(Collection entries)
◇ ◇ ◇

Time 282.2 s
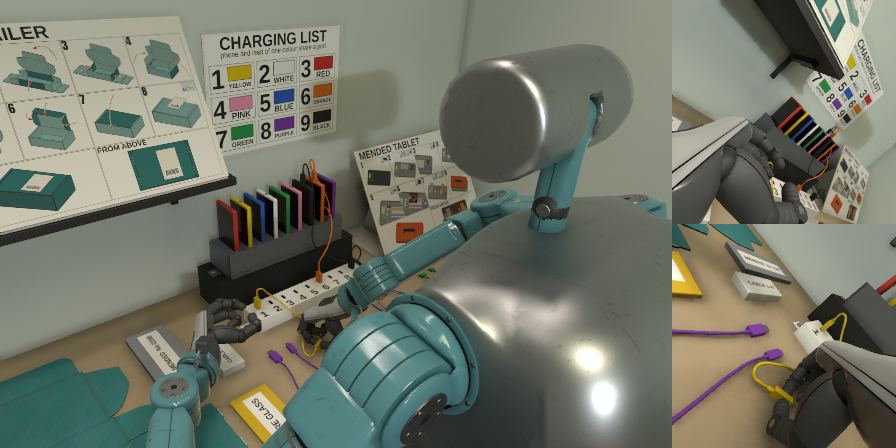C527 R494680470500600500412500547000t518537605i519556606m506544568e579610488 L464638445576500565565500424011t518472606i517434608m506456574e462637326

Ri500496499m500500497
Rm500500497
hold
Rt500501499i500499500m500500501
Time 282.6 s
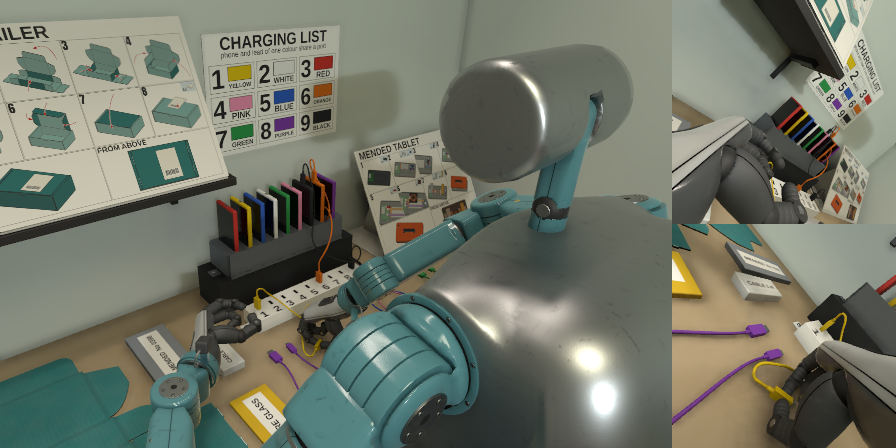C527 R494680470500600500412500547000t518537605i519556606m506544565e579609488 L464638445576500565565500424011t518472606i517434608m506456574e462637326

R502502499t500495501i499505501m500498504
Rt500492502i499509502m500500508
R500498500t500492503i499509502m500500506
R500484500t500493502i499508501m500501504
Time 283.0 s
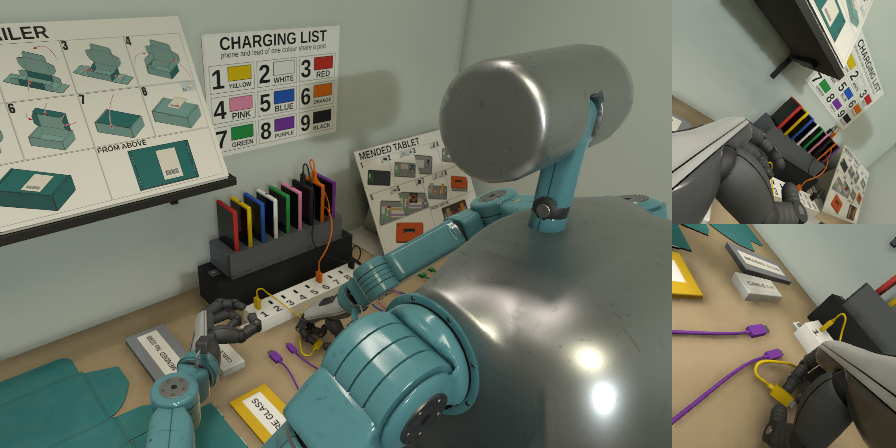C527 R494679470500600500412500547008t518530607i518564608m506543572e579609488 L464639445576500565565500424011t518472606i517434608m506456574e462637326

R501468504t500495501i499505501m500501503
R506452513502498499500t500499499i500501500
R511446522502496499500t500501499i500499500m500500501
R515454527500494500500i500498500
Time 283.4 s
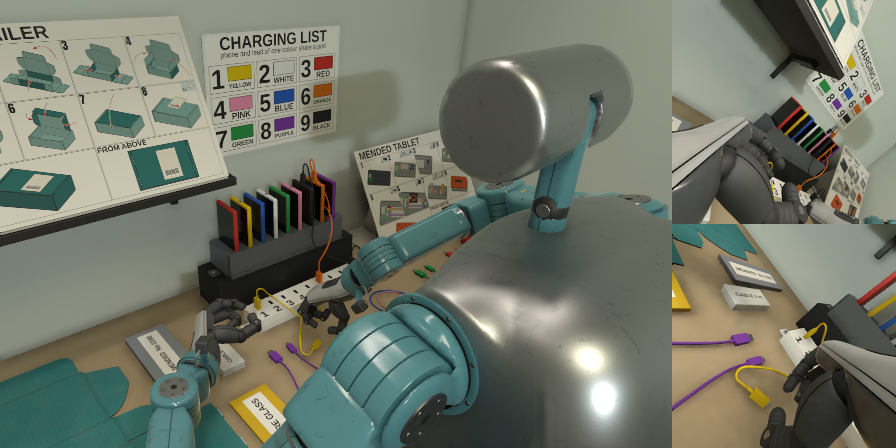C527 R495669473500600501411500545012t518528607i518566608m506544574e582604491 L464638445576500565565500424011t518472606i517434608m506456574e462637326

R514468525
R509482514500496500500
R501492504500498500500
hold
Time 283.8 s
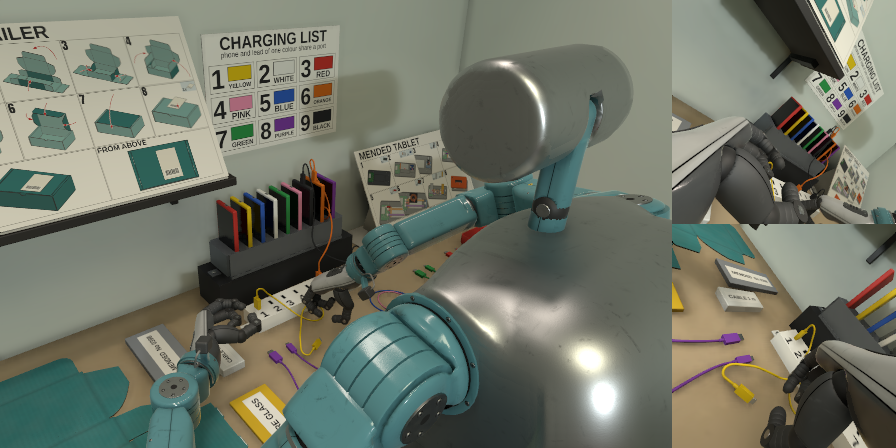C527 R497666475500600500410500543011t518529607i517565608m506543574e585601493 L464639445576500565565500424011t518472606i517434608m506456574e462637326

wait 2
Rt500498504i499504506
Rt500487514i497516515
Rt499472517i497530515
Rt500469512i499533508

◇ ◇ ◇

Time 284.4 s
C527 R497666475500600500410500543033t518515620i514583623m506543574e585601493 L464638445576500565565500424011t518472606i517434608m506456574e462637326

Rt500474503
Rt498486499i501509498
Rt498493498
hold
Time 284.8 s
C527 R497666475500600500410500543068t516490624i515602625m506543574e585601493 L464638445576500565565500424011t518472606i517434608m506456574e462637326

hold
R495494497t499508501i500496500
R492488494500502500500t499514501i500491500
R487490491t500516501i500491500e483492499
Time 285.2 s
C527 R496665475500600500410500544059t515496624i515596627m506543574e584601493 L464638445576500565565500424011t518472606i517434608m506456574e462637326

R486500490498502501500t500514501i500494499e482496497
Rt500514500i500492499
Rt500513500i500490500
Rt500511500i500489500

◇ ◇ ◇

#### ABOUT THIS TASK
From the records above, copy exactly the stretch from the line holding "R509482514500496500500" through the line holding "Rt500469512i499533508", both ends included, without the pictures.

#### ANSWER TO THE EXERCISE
R509482514500496500500
R501492504500498500500
hold
Time 283.8 s
C527 R497666475500600500410500543011t518529607i517565608m506543574e585601493 L464639445576500565565500424011t518472606i517434608m506456574e462637326

wait 2
Rt500498504i499504506
Rt500487514i497516515
Rt499472517i497530515
Rt500469512i499533508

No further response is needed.